Letter Submitted by Jim Winnett
Delware Dec. 20th 1915
Dear Neice Mrs. Ella Boots
I am trying to write you a few times this morning but it is with great difficutly. I am very feble can not sit up all of the time. Joan Sustin is staying with me at the present time. She is the Georgia's daughter. I would like to give your family picture
to some of the relation if I knew which ones had none  or who would appreciate it the most, can you tell me. Will you please pass the written to each of the brothers and sisters that they forwardit to the next one as I am unable to write
to each one separately. As thiis is my last wish and desire I hope to hear from you very soon. Please excuse all the mistakes and my shanken as I can scarsely hold the pen in my hand. Will close with much love would like to see you very much and all the rest of you. With very much love ME. Emerson

                                 Horse Thieves
 
          In about 1905, a gang of thieves stole horses one night from the farms of Jonathan Floyd, Clark Markwell, and the Rev. Jonathan Wright, south of Greenup. The day before the horses were stolen, Clark noticed a stranger Loitering on the road, and looked at the horses as he passed; but, at that time, he thought little of it, That night a neighbor boy who had come to the Markwells farm to borrow some medicine heard noises in the woods by the cemetery near Clarks barn. The boy was so frightened that he ran all way home with out stopping.

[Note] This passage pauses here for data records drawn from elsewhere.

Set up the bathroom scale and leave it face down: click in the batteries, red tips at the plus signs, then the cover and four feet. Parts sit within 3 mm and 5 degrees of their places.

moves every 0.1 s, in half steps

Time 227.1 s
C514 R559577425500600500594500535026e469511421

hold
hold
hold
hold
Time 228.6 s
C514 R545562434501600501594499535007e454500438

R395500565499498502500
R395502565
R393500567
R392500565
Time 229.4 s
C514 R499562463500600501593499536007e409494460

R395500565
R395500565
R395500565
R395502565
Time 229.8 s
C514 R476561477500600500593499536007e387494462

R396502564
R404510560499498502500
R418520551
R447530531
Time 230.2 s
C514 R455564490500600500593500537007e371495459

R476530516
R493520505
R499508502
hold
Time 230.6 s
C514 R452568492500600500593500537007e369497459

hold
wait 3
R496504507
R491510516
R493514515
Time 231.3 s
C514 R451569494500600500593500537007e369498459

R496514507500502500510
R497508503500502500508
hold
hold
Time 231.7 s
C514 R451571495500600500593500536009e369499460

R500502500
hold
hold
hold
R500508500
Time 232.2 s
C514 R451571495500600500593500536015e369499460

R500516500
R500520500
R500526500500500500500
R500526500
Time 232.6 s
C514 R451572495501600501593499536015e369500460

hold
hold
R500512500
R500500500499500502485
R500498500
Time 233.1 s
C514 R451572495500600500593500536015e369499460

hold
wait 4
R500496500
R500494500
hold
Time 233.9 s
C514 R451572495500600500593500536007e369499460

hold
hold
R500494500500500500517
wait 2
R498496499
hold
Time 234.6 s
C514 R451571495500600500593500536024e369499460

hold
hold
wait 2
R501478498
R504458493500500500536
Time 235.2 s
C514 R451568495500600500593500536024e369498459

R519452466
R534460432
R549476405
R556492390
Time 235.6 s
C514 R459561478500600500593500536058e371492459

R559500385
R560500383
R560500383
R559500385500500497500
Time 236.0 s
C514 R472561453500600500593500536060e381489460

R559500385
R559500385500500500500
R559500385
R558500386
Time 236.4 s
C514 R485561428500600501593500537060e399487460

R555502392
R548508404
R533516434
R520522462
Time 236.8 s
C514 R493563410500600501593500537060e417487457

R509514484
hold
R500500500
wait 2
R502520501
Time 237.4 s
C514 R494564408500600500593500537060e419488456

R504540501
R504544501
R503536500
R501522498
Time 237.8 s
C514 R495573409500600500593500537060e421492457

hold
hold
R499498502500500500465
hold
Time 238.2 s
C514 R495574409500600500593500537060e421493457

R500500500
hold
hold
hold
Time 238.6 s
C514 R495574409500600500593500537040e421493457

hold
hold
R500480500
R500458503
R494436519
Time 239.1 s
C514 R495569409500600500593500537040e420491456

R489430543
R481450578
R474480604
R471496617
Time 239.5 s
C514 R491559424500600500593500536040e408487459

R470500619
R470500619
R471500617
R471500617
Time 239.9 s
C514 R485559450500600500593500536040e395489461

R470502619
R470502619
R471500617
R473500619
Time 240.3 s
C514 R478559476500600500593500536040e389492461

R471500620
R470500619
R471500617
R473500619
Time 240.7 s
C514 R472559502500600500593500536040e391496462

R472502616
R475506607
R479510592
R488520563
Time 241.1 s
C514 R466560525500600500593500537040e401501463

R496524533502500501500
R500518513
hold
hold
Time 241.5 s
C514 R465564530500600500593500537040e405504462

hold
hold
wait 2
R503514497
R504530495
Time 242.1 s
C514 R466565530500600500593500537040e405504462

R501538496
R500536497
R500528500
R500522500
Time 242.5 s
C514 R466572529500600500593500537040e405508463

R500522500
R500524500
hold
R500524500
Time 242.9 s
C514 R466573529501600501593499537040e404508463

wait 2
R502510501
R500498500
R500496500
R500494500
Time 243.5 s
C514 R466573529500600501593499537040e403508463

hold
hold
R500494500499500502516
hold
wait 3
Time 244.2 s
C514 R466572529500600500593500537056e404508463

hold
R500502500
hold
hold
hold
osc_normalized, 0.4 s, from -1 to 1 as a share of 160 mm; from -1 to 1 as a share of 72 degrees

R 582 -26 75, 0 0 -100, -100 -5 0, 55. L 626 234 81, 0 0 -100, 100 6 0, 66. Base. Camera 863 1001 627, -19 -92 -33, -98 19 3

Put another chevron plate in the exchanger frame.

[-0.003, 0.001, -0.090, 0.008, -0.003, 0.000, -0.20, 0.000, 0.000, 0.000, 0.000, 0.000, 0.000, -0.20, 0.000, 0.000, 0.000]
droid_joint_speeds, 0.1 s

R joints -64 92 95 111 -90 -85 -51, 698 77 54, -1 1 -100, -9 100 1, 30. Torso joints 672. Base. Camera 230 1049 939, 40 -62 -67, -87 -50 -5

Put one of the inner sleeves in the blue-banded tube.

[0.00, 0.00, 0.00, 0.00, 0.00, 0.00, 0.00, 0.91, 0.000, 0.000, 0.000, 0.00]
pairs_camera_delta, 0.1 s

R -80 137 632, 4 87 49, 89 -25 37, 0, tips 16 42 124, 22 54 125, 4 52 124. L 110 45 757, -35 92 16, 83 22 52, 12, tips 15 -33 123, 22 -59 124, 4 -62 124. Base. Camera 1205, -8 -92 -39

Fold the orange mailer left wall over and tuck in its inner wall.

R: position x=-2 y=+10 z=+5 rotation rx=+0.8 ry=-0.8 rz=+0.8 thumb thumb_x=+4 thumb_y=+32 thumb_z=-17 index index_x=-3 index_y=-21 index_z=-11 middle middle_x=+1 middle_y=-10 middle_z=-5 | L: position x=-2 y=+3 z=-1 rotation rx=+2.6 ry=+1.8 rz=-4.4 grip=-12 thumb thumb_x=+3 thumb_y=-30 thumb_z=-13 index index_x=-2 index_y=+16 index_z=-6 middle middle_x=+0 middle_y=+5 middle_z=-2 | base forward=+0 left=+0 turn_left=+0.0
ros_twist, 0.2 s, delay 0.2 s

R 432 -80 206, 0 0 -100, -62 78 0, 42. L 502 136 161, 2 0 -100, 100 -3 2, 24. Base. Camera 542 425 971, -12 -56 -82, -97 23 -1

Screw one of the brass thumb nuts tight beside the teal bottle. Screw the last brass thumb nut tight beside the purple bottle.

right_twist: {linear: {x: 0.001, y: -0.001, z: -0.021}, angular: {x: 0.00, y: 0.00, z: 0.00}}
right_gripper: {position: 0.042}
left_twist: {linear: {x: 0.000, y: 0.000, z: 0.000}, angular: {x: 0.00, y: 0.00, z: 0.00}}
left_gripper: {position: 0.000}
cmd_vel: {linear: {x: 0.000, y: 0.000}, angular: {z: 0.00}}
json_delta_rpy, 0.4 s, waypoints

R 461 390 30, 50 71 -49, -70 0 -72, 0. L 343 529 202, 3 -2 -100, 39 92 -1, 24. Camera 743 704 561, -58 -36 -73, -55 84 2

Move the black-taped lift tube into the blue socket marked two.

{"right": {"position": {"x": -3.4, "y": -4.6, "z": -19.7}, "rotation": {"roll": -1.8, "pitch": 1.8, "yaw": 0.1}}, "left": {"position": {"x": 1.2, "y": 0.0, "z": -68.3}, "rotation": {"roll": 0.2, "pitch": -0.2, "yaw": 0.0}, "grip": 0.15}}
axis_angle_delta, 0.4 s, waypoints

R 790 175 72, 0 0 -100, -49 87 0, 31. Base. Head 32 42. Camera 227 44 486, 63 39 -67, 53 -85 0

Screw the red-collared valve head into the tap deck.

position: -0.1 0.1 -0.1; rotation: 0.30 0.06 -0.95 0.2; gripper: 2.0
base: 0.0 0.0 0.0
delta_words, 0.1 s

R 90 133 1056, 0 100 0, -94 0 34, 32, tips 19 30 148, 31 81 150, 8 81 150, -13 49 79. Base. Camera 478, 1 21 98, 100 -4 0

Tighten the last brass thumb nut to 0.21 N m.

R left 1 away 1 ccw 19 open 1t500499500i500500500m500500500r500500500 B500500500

         The next morning Clark found the south door of the barn open and an old mare was missing from her stall. Then he learned of the other thefts. The thieves apparently were amateurs because they stole the worst horses from each farm.
         Clark's son, Harlen, (who still lives south of Greenup) Jonathan Floyd's sons, Sam and Pete, tried to catch the the thieves, but the thieves always managed to stay one town ahead of them. They took the horses south, crossed the Wabash River into Indiana, and then went north. When the boys finally caught up with them , they were in jail for some other crime, and the horses had been sold at Terre Haute.
      Some saddles and part of the money from the sale of the horses were retrieved, but the horses were not returned. I don't know what happened to the thieves. By Mike Markwell
(Contributed by Robert Smock a Floyd Descendant)

    The Cemetery Tree
    My grandfather, Ernest Glenn Mowell, and my grandmother, Alice Birchfield Mowell are buried in the Longview (Long Point) cemetery.  Also buried in this cemetery  are my great grandparents,  William Birchfield and Mary Bannon Birchfield.  A few years ago while I was researching my geneaology  one of my cousins who grew up the Neoga area told me the following story.
    When my great grandmother was a young farmers wife a group of people came through the area in wagons headed west.  One couple had a baby which died near the longview church where they were camped.  They buried the baby in the longview church cemetery and my great grandmother promised the grieving couple she would take care of the grave, which she did.  A few years later the couple came back through the area and the babys mother had brought two pine trees to plant by her babys grave which she did plant.  According to  my cousin one of the trees which is very large by now is the same tree that the baby's mother planted.
    Did you ever hear of this story?  I thank you in advance for any reply and also thank you for your volunteer work.